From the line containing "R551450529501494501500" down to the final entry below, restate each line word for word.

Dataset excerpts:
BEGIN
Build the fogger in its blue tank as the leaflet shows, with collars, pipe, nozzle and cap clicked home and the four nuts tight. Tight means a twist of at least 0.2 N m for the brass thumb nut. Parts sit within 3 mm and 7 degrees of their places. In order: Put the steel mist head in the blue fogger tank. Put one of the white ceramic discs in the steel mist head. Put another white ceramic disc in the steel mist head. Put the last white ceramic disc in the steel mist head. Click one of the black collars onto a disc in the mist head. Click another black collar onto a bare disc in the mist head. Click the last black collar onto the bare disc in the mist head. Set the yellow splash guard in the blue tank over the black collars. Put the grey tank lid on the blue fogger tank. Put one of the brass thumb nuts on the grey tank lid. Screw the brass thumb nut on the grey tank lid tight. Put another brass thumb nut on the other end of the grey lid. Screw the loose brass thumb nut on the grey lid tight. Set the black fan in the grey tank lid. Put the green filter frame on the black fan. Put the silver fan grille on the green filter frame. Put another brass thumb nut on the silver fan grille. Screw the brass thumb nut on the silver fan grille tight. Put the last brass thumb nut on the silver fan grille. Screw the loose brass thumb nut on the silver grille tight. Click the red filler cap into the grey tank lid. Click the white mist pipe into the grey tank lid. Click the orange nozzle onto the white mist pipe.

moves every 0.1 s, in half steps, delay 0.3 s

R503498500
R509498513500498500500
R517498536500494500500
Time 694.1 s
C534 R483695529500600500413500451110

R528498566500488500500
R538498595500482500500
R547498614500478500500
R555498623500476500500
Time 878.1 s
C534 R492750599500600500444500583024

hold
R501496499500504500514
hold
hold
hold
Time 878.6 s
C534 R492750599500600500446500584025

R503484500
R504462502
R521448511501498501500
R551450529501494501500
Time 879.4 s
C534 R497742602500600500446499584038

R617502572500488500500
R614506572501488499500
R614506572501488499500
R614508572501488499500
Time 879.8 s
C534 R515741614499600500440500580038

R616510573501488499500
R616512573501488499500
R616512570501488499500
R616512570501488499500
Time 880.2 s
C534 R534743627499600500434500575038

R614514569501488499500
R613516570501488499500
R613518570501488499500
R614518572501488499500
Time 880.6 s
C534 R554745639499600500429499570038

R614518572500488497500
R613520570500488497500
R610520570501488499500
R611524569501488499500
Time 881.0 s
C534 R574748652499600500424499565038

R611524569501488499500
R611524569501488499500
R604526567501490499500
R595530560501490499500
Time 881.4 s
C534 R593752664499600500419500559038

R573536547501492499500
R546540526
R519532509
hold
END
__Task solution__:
R551450529501494501500
Time 879.4 s
C534 R497742602500600500446499584038

R617502572500488500500
R614506572501488499500
R614506572501488499500
R614508572501488499500
Time 879.8 s
C534 R515741614499600500440500580038

R616510573501488499500
R616512573501488499500
R616512570501488499500
R616512570501488499500
Time 880.2 s
C534 R534743627499600500434500575038

R614514569501488499500
R613516570501488499500
R613518570501488499500
R614518572501488499500
Time 880.6 s
C534 R554745639499600500429499570038

R614518572500488497500
R613520570500488497500
R610520570501488499500
R611524569501488499500
Time 881.0 s
C534 R574748652499600500424499565038

R611524569501488499500
R611524569501488499500
R604526567501490499500
R595530560501490499500
Time 881.4 s
C534 R593752664499600500419500559038

R573536547501492499500
R546540526
R519532509
hold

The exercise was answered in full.